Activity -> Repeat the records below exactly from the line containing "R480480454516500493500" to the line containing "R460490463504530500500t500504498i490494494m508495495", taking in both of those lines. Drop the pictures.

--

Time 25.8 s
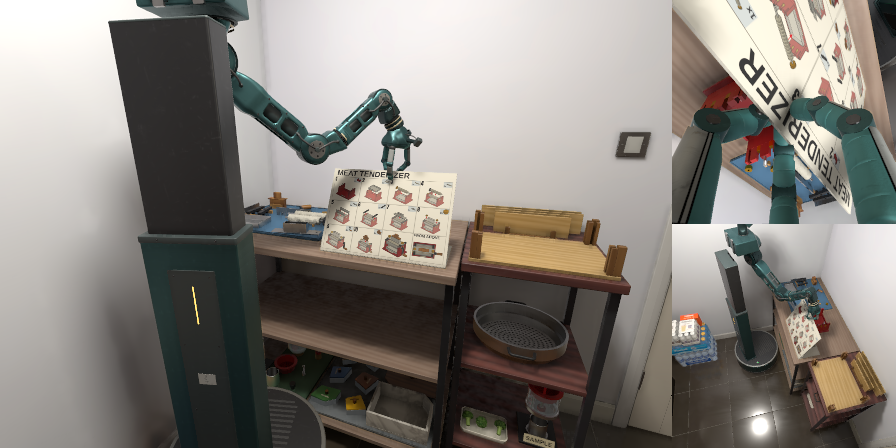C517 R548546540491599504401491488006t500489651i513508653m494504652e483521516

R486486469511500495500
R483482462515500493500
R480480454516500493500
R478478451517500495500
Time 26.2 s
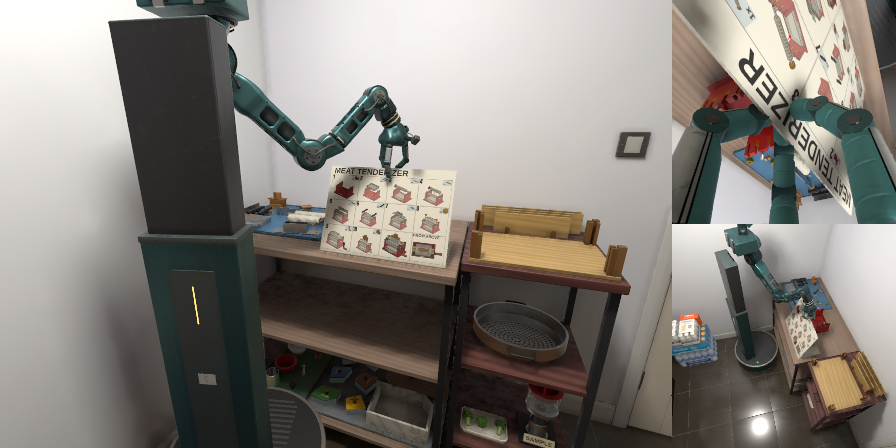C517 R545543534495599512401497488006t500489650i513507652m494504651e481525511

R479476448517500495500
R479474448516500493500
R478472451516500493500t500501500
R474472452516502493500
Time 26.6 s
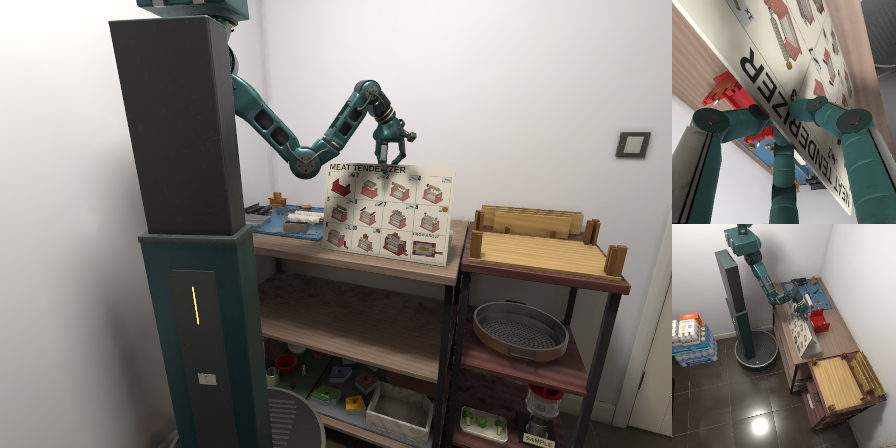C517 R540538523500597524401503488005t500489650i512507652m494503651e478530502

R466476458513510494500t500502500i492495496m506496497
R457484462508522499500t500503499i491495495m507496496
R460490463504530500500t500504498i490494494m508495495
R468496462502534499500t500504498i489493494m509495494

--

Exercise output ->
R480480454516500493500
R478478451517500495500
Time 26.2 s
C517 R545543534495599512401497488006t500489650i513507652m494504651e481525511

R479476448517500495500
R479474448516500493500
R478472451516500493500t500501500
R474472452516502493500
Time 26.6 s
C517 R540538523500597524401503488005t500489650i512507652m494503651e478530502

R466476458513510494500t500502500i492495496m506496497
R457484462508522499500t500503499i491495495m507496496
R460490463504530500500t500504498i490494494m508495495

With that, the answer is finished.